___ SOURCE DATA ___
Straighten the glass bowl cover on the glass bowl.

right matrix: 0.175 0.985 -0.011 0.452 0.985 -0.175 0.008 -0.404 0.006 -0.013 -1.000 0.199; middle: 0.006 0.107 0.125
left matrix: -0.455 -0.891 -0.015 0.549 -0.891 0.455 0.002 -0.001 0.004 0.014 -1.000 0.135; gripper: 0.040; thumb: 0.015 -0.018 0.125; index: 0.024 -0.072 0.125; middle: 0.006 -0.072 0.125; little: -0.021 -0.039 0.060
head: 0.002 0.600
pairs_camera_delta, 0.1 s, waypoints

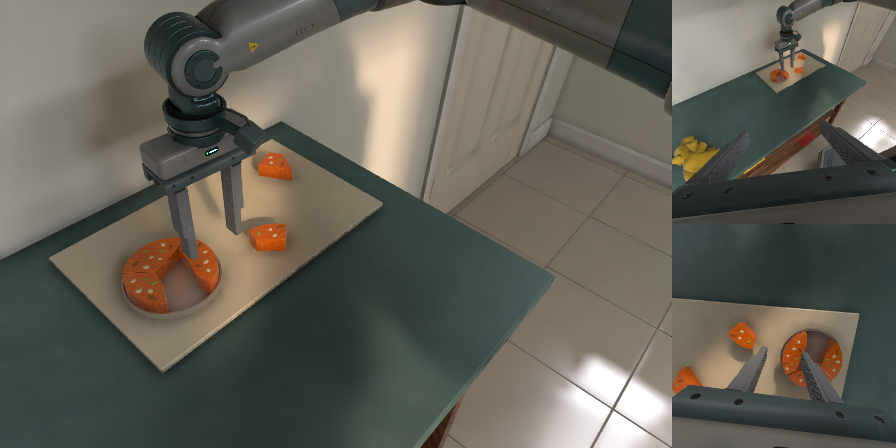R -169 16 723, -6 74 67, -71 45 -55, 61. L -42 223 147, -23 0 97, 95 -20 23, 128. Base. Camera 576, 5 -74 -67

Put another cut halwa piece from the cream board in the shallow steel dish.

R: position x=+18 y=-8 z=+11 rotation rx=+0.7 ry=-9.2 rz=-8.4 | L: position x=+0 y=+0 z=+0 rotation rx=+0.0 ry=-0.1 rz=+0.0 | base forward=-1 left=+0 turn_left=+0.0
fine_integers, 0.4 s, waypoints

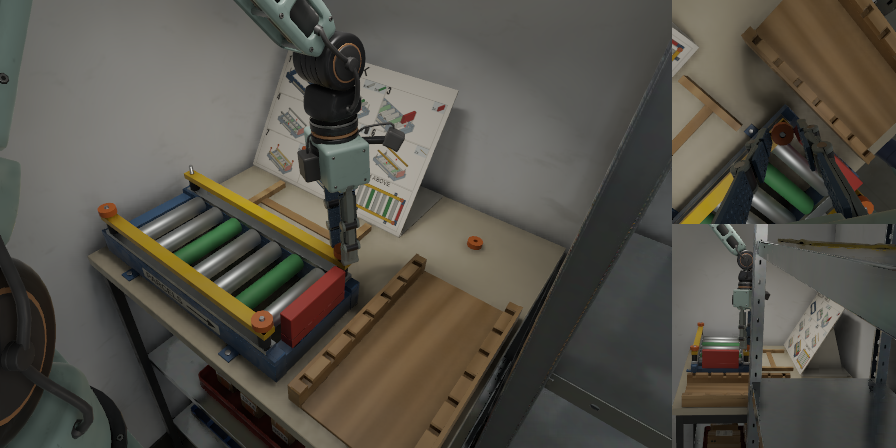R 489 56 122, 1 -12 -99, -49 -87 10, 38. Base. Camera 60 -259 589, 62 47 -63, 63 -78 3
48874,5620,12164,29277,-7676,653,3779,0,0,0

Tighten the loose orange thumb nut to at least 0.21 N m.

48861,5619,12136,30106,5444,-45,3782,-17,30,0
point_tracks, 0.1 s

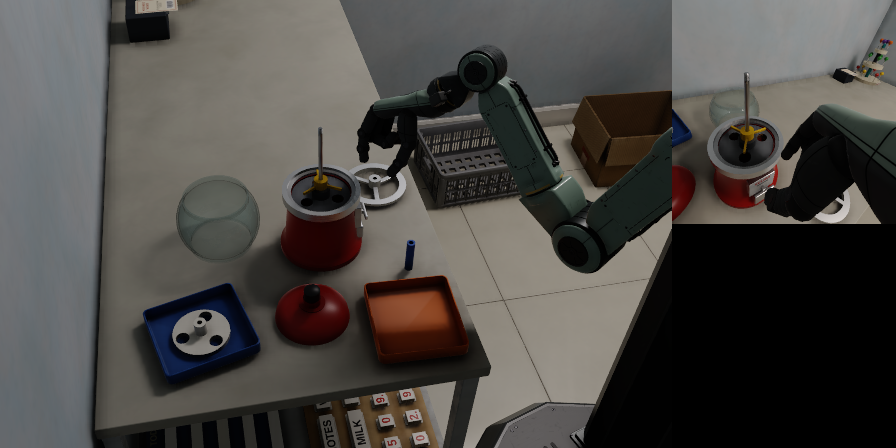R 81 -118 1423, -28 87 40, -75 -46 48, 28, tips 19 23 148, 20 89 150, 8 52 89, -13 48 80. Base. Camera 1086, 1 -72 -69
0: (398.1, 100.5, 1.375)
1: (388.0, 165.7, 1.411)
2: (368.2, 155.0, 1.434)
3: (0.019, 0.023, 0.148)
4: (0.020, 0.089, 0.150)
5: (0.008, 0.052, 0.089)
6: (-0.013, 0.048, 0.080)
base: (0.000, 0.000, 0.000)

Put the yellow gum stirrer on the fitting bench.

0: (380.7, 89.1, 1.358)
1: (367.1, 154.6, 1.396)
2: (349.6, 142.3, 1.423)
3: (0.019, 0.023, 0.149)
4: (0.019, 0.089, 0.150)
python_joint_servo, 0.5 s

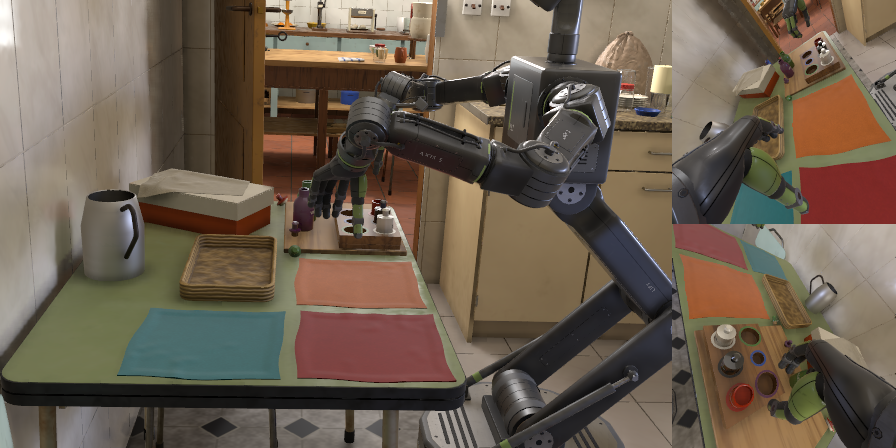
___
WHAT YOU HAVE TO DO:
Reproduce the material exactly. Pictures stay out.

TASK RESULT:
Straighten the glass bowl cover on the glass bowl.

right matrix: 0.175 0.985 -0.011 0.452 0.985 -0.175 0.008 -0.404 0.006 -0.013 -1.000 0.199; middle: 0.006 0.107 0.125
left matrix: -0.455 -0.891 -0.015 0.549 -0.891 0.455 0.002 -0.001 0.004 0.014 -1.000 0.135; gripper: 0.040; thumb: 0.015 -0.018 0.125; index: 0.024 -0.072 0.125; middle: 0.006 -0.072 0.125; little: -0.021 -0.039 0.060
head: 0.002 0.600
pairs_camera_delta, 0.1 s, waypoints

R -169 16 723, -6 74 67, -71 45 -55, 61. L -42 223 147, -23 0 97, 95 -20 23, 128. Base. Camera 576, 5 -74 -67

Put another cut halwa piece from the cream board in the shallow steel dish.

R: position x=+18 y=-8 z=+11 rotation rx=+0.7 ry=-9.2 rz=-8.4 | L: position x=+0 y=+0 z=+0 rotation rx=+0.0 ry=-0.1 rz=+0.0 | base forward=-1 left=+0 turn_left=+0.0
fine_integers, 0.4 s, waypoints

R 489 56 122, 1 -12 -99, -49 -87 10, 38. Base. Camera 60 -259 589, 62 47 -63, 63 -78 3
48874,5620,12164,29277,-7676,653,3779,0,0,0

Tighten the loose orange thumb nut to at least 0.21 N m.

48861,5619,12136,30106,5444,-45,3782,-17,30,0
point_tracks, 0.1 s

R 81 -118 1423, -28 87 40, -75 -46 48, 28, tips 19 23 148, 20 89 150, 8 52 89, -13 48 80. Base. Camera 1086, 1 -72 -69
0: (398.1, 100.5, 1.375)
1: (388.0, 165.7, 1.411)
2: (368.2, 155.0, 1.434)
3: (0.019, 0.023, 0.148)
4: (0.020, 0.089, 0.150)
5: (0.008, 0.052, 0.089)
6: (-0.013, 0.048, 0.080)
base: (0.000, 0.000, 0.000)

Put the yellow gum stirrer on the fitting bench.

0: (380.7, 89.1, 1.358)
1: (367.1, 154.6, 1.396)
2: (349.6, 142.3, 1.423)
3: (0.019, 0.023, 0.149)
4: (0.019, 0.089, 0.150)
python_joint_servo, 0.5 s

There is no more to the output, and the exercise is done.